Le Vieux Général avait quelques principes dont celui-ci, essentiel. La France fait le poids. Il avait raison. On l’a bien vu, trente ans après sa mort, quand les U.S.A. ont lancé avec une grosse poignée de milliards leur plan génétique afin de décrypter le génome humain et de breveter la médecine génétique. L’objectif américain était à cinq ans. Un an plus tard Axel Kahn et son équipe du Généthon publiait son balisage et coupait l’herbe sous le pied des étatsuniens. Alors, qui c’est le meilleur ?

La France fait le poids. Chaque fois que je lis les commentaires dépressifs sur mon pays, j’ai des envies sauvages. Dénigrer la France, c’est ce que savaient le mieux faire Laval et ses copains dont les suiveurs encombrent journaux et réseaux sociaux de leurs pathétiques commentaires, occultant les vraies nouvelles : à la naissance de Spot Image, la résolution des images était le double de celles de Landsat que les américanolâtres portaient aux nues. La voie était ouverte pour l’industrie spatiale européenne et on pouvait imaginer Galileo, bien supérieur au GPS.

Le patrimoine industriel et scientifique appartient à la Nation et il est désormais géré par les puissances d’argent auxquelles tout est concédé, même notre système de protection sociale.

Personne ne dit qu’un gestionnaire est simplement un enfoiré de cost-killer, un mec grassement payé pour débarrasser les entreprises de leur capital humain car les actionnaires détestent l’humain. Il est préférable d’avoir des milliers de gens à Pôle-Emploi où la collectivité les paye. Après quoi on pleure sur les finances de la collectivité.

Le gestionnaire pose comme préalable : qu’est ce qui est bon pour l’entreprise quand l’administrateur se demande : qu’est ce qui est bon pour la Nation ? On a des exemples. Régulièrement, un benêt suggère qu’il faudrait disposer d’un second porte-avions. Riche idée. Mais, l’industrie sidérurgique ayant été vendue qui fournira l’acier nécessaire ? Le gestionnaire affirmera qu’on achètera sur le marché mondial affirmant du même coup que l’acier n’est plus stratégique. On verra bien. Mais le risque est lourd pour ça mais aussi pour nos sous-marins et nos TGV. Le gestionnaire aura trouvé un job ailleurs.
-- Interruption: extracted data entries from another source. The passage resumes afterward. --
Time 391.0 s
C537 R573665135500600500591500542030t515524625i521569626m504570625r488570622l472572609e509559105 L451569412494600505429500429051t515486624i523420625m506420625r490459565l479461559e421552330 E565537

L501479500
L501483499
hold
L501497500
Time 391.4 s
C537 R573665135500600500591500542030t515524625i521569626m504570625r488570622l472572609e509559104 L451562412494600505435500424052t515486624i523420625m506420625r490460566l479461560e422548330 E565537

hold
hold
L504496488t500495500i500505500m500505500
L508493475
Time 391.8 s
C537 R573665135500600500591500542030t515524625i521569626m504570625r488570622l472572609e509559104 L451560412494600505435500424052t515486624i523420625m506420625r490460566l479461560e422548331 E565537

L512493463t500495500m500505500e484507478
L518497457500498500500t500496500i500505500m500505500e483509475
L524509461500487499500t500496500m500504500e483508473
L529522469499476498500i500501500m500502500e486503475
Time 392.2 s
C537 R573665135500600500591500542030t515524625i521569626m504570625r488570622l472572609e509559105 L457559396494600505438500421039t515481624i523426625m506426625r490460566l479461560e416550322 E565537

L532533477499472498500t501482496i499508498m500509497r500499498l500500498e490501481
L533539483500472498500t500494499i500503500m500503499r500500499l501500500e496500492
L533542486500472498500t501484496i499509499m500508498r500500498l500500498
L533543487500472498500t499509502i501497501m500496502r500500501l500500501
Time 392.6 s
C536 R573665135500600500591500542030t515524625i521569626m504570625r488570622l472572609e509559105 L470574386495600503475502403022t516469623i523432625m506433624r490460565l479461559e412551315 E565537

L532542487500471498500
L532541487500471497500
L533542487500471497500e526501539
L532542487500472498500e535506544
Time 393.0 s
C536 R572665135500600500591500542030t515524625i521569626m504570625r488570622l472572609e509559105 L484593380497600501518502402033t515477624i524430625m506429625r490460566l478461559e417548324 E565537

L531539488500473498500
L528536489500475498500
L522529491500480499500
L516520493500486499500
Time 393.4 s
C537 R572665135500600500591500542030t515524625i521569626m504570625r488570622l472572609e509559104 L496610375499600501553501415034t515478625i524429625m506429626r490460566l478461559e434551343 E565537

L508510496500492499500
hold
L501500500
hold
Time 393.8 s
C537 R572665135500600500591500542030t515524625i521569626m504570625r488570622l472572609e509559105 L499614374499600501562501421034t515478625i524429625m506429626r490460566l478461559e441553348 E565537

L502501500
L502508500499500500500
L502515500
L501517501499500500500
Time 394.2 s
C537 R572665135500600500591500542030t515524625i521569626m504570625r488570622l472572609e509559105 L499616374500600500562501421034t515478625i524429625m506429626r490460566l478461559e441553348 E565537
Le système communicant est bien réglé. Tout d’abord, nier l’homme. C’est plus facile en trouvant un épouvantail. En ce moment, c’est la reconnaissance faciale en Chine. Comme si la reconnaissance faciale était plus grave que les plans sociaux qui fauchent l’emploi comme blé en juillet. Le patronat respecte l’homme que les Chinois oppressent. On a le droit d’y croire.

Ensuite, nier la Nation. Marine sert à ça. Elle est caricaturale dans son rôle d’épouvantail à bobos, portant sur les épaules le poids d’une généalogie qui intègre le poujadisme avec le vichysme. Pire, elle déborde son territoire et infecte tous les souverainismes.

Sans l’homme et la Nation, les gestionnaires ont le champ libre. Ils peuvent tout prouver, tout justifier. L’exemple de l’acier n’est qu’un exemple. On pourrait parler d’automobile électrique ou d’installation de la 5G. On pourrait aussi parler de l’ingénieur Bertin, nié dès l’arrivée de Giscard à l’Elysée et dont l’aérotrain vient d’être relancé par la Chine. Giscard qui a flingué le Concorde et l’aérotrain tout en croyant aux avions renifleurs de pétrole. Quelle vision politique ! Mais Giscard était un gestionnaire.

On en reparlera….



samedi 11 janvier 2020

HOMMAGE AU CNR

J’aimerai, avec ce texte, fermer tout commentaire, toute discussion avec des centaines de mecs qui ont de la merde sur les yeux, mais hélas ! pas sur la langue.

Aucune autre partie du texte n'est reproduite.